Hoe hard warmt de aarde nou werkelijk op? En hoe erg is dat eigenlijk? Is er nog genoeg tijd om de hele boel te redden? Nu de klimaatwetenschap onder vuur is komen te liggen door fouten in het IPCC-rapport, gaat Beagle op zoek naar de feiten.

In deze aflevering zijn vier Nederlandse klimaatonderzoekers aan boord van de Clipper Stad Amsterdam, die ons meenemen naar Antarctica en de eilandengroep Cocos Keeling in de Indische Oceaan. Zij boorden onlangs naar de klimaatgeschiedenis die zowel verborgen zit in de Antarctische zeebodem als in tropische koraalriffen.

De Utrechtse klimaatonderzoeker Henk Brinkhuis stapt op de Clipper, rechtstreeks vanaf het boorschip JOIDES Resolution dat ruim twee maanden Antarctica bezocht.
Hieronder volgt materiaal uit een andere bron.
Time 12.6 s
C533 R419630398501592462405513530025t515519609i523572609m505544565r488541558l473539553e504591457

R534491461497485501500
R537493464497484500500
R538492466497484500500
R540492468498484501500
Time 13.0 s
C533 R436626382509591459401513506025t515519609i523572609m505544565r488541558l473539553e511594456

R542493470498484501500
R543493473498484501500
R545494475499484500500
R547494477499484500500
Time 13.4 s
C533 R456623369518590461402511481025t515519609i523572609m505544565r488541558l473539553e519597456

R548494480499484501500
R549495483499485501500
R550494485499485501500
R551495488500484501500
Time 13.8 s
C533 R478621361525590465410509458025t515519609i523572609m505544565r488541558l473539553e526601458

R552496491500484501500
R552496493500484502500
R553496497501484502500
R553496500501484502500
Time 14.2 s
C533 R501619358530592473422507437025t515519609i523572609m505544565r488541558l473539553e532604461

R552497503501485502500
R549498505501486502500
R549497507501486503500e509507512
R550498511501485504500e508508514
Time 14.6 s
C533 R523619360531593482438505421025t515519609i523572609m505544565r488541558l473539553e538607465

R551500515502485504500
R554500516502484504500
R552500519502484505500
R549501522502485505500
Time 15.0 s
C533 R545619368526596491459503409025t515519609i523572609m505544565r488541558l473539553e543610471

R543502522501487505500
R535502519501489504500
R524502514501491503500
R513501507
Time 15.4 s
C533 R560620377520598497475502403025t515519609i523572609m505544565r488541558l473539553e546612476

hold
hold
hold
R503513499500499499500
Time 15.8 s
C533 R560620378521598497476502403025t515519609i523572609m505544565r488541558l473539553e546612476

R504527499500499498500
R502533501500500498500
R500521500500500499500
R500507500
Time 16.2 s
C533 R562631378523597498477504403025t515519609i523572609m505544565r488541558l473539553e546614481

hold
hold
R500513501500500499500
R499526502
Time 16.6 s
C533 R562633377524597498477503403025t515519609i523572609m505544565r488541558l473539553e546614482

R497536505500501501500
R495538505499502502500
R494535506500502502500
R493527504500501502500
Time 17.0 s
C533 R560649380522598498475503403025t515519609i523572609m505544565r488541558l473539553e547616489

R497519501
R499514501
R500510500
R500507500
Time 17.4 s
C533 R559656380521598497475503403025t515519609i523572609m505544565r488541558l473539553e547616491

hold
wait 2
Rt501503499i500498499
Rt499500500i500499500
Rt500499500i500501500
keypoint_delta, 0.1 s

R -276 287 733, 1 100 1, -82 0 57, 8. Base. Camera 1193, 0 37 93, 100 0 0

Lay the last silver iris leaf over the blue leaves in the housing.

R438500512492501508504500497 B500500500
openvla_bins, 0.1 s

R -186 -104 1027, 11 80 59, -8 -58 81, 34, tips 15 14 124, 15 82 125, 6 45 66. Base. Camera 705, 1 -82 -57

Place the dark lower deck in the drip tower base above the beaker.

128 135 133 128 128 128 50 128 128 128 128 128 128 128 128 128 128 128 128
Twee onderzoekers van het Nederlands Instituut voor Zeeonderzoek (NIOZ), Roel Nagtegaal en Geert-Jan Brummer, stappen op de Clipper na een duikexpeditie op Cocos Keeling. Geofysicus Bert Vermeersen vaart mee als zeespiegelonderzoeker.

Aan boord komen nieuwe klimaatgegevens naar voren. 50 miljoen jaar geleden was de Zuidpool subtropisch, met palmbomen en krokodillen. Het CO2-gehalte in de atmosfeer was toen zeven keer hoger dan nu en de gemiddelde temperatuur op aarde (van evenaar tot polen) was 34 graden. Nu is dat 15 graden. Het CO2-gehalte groeit sterk door het opstoken van fossiele brandstoffen als olie en kolen, en het kappen van regenwouden.

Als we de komende tweehonderd jaar op hetzelfde pad voortgaan, komen we op CO2-waarden uit die zo'n 40 miljoen jaar niet meer zijn voorgekomen op aarde. De gemiddelde jaartemperatuur zal dan kunnen verdubbelen en daarmee zal al het poolijs verdwijnen en de tropen onleefbaar heet worden voor mens en dier. Maar dat is het zwartste scenario, bij ongewijzigd beleid. De klimaatonderzoekers aan boord berekenen hoeveel tijd er nog is om in te grijpen.